Apart from Tasks, ClusterTasks are also available. They're not much different from basic Tasks as they're just a cluster-scoped Tasks. These are useful for general purpose Tasks that perform basic operations such as cloning repository or running kubectl commands. Using ClusterTasks helps avoid duplication of code and helps with reusability. Be mindful of modifications to ClusterTasks though, as any changes to them might impact many other pipelines in all the other namespaces in your cluster.

When we want to execute a Task or ClusterTask we create TaskRun. In programming terms you could also think of a Task as a class and TaskRun as it's instance.
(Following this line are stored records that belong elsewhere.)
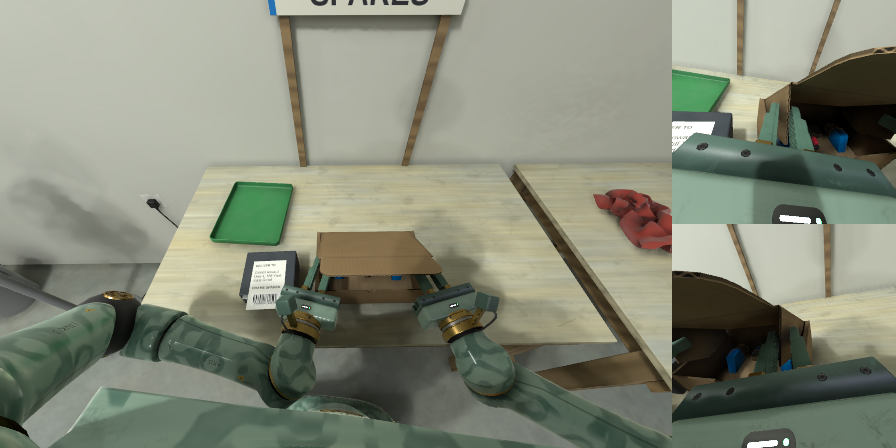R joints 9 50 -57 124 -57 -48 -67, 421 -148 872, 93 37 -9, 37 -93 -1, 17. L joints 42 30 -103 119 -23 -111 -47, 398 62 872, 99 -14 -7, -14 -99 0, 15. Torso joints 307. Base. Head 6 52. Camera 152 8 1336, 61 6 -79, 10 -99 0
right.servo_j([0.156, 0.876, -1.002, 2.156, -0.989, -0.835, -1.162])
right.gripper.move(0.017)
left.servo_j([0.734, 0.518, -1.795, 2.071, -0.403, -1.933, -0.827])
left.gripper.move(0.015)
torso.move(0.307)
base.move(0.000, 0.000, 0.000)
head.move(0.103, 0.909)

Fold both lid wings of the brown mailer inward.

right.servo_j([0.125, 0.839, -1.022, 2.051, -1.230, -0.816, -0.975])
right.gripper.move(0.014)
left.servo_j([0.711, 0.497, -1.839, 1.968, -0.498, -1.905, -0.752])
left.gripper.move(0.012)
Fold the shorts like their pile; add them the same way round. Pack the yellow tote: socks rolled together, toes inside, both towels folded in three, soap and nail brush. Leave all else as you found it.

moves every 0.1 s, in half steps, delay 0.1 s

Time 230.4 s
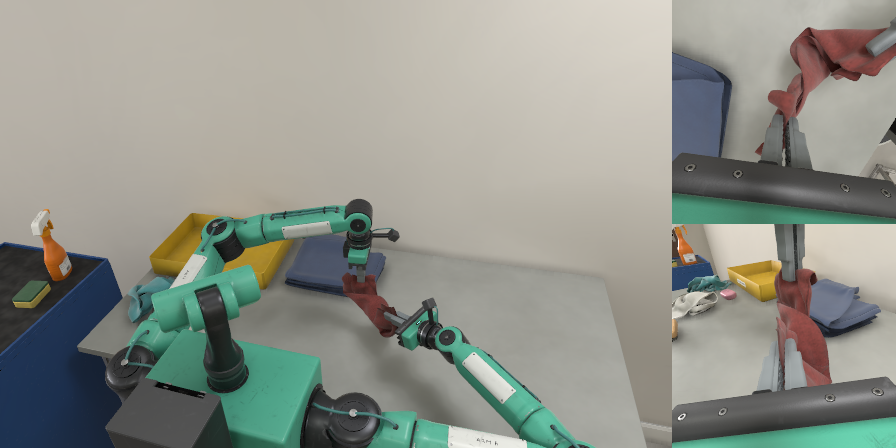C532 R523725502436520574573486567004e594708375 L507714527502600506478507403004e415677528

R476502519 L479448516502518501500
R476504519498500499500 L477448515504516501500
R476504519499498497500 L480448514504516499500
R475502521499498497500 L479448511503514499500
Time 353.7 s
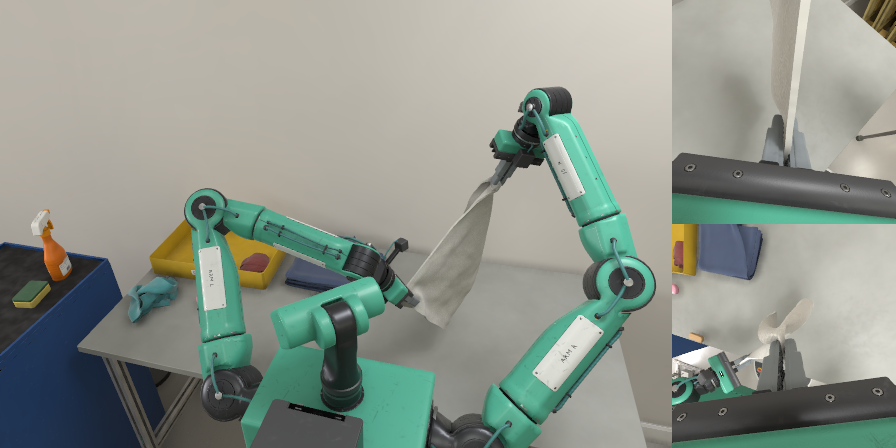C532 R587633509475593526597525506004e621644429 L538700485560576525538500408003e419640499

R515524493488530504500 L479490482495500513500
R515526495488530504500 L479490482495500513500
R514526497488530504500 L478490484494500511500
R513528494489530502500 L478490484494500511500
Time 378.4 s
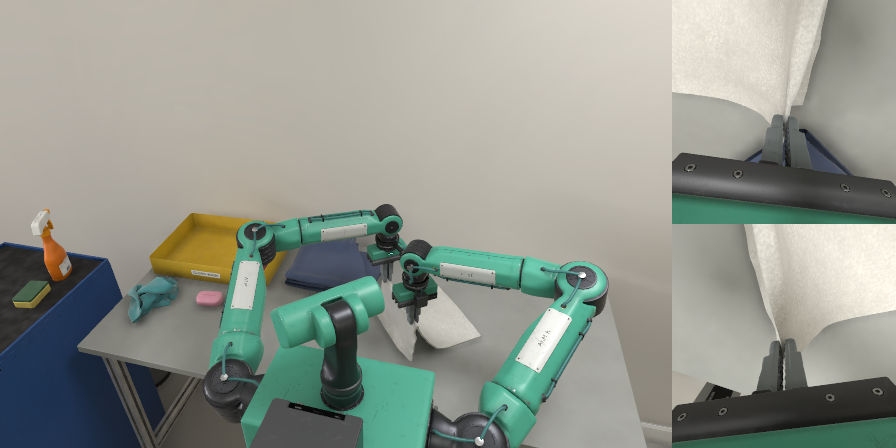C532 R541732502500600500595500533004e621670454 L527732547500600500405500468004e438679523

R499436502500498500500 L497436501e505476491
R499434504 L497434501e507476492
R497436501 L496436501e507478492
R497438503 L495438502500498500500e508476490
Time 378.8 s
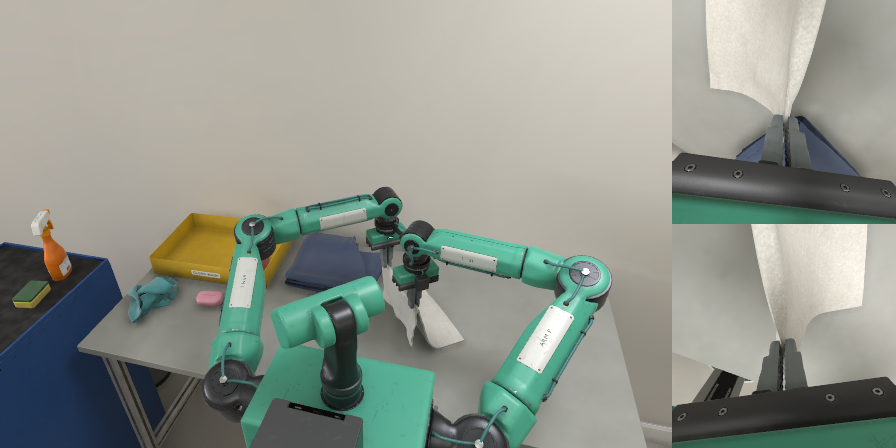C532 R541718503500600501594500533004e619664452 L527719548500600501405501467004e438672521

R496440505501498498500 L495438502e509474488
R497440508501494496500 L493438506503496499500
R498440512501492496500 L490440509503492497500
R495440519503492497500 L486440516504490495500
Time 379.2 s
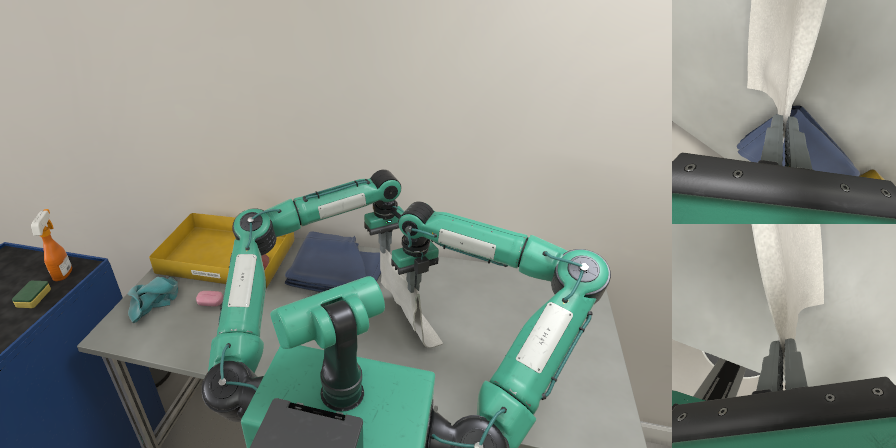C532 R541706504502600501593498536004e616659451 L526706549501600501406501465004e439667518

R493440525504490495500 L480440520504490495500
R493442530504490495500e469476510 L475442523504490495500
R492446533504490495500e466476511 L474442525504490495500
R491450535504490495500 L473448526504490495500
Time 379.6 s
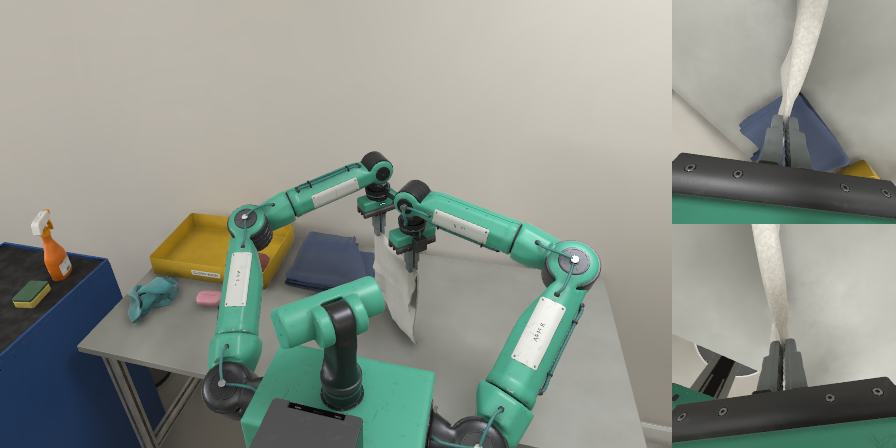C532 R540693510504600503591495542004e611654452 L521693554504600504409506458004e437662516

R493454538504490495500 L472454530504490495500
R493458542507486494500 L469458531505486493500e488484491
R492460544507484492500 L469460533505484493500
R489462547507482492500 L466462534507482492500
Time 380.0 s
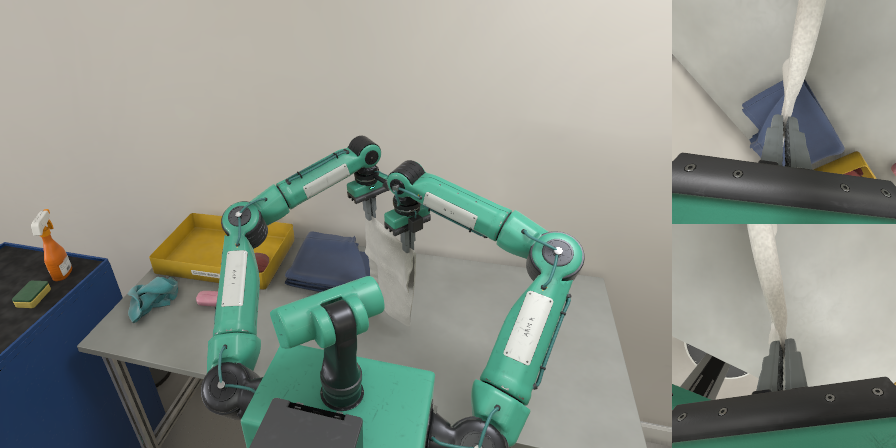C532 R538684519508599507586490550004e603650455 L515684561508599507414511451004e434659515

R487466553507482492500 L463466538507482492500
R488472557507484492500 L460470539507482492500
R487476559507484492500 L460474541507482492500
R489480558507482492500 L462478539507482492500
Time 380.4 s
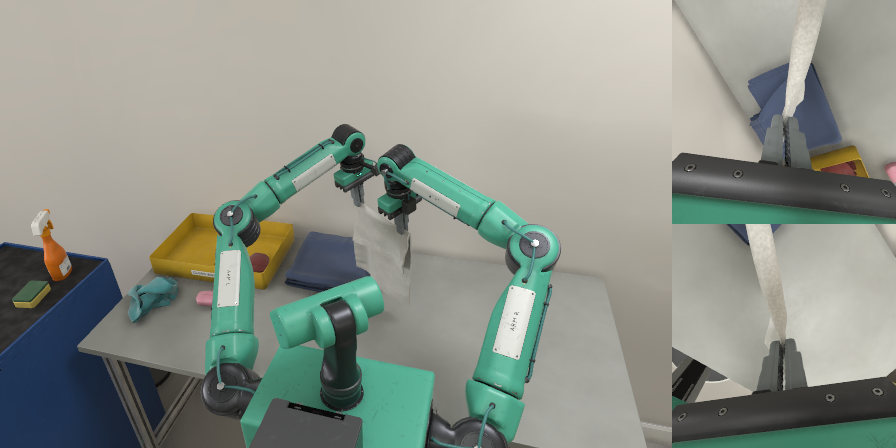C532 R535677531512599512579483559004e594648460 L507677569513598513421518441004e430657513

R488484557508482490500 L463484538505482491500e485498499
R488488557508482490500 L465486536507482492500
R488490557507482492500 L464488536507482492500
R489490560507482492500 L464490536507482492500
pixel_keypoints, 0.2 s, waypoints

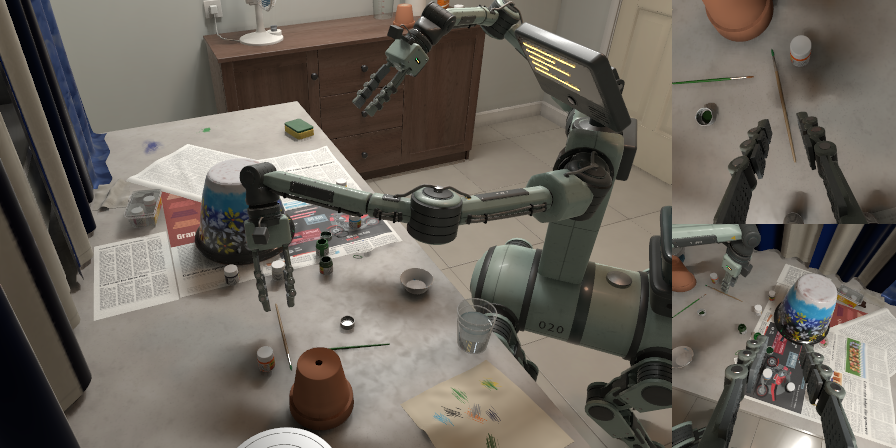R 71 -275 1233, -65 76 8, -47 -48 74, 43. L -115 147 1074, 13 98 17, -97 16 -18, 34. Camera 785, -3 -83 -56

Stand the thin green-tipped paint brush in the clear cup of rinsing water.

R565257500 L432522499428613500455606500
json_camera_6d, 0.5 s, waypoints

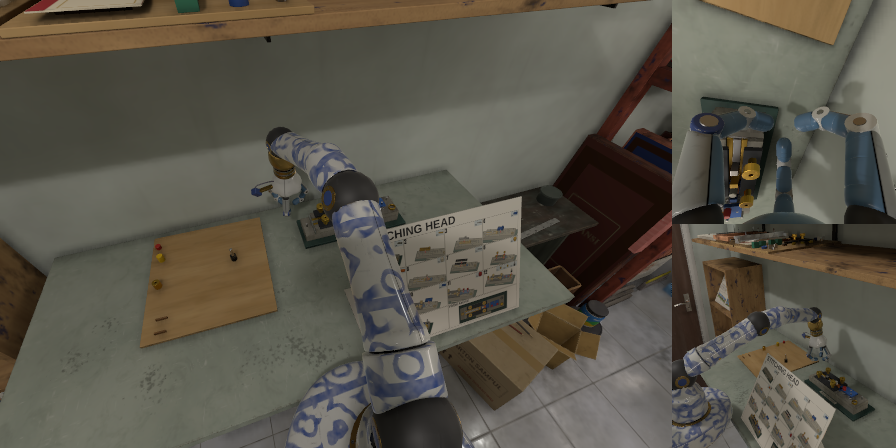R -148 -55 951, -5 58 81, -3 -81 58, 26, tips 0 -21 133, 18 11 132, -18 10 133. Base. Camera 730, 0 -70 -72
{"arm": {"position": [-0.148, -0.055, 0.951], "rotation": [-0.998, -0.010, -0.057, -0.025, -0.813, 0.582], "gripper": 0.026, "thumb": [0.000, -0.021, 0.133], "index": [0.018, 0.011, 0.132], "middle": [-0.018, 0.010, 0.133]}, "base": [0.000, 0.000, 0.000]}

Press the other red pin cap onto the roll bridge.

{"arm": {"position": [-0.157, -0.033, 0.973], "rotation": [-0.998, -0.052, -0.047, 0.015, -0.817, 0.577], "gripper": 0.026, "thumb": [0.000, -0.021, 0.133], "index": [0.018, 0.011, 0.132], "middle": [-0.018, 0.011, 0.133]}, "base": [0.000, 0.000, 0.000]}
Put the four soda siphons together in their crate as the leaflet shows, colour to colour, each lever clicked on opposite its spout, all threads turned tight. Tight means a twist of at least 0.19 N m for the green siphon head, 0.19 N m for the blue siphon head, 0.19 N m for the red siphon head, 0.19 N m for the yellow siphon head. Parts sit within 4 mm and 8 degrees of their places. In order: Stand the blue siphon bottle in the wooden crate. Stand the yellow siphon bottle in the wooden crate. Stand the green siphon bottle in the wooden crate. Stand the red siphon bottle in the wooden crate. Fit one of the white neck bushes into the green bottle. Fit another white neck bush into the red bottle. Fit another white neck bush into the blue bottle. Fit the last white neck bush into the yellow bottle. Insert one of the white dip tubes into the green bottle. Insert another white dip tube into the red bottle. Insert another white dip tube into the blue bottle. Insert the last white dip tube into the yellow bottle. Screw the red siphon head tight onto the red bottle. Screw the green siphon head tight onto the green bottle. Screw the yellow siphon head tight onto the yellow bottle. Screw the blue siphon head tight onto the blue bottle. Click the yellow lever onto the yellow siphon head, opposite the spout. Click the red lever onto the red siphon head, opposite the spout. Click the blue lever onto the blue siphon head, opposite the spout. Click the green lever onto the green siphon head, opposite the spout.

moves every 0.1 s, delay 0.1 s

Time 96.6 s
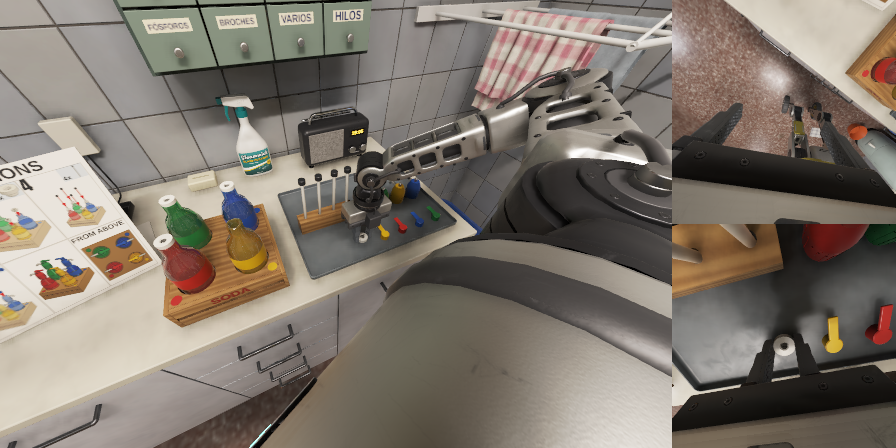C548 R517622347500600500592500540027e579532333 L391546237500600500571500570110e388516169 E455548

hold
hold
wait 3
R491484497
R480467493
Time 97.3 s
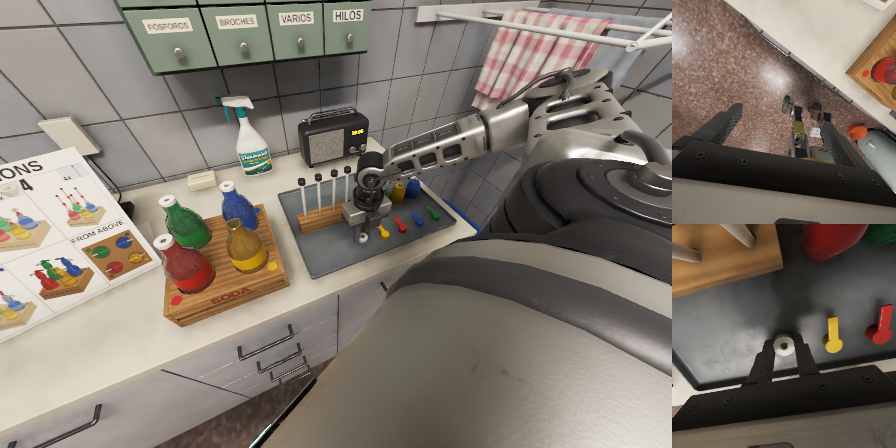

If the above explanation isn't clear enough, then little example might help. Here's the simplest possible Task we can create:


# echo.yaml
apiVersion: tekton.dev/v1beta1
kind: Task
metadata:
  name: echo
spec:
  steps:
  - name: hello
    image: ubuntu
    script: echo 'Hello world!'

This simple Task called echo really does just that - it runs a ubuntu container and inject script into it that executes echo 'Hello world!'. Now that we have a task, we can also run it, or in other words create TaskRun. We can create a YAML file for that and apply it or we can also use tkn CLI:


~ $ tkn task start --filename echo.yaml 
TaskRun started: echo-run-jqn9l

In order to track the TaskRun progress run:
tkn taskrun logs echo-run-jqn9l -f -n default

~ $ tkn taskrun logs echo-run-jqn9l -f -n default
[hello] + echo Hello world!
[hello] Hello world!

And it's simple as that! We've run our first Task, so let's now move onto something a bit more useful and explore what Tasks are already out there...

Don't Reinvent a Wheel

This article is about creating and customizing Tekton Tasks, but let's not try to reinvent a wheel here. Instead let's use what Tekton community already created. The main source for existing Tasks that are ready to be used is Tekton Catalog. It's a repository of reliable, curated Tasks reviewed by Tekton maintainers. In addition to Tekton Catalog repository you can also use Tekton Hub which lists all the same Tasks as the catalog but in a bit easier to navigate view. It also lists rating of each Task, which might be a helpful indicator of quality.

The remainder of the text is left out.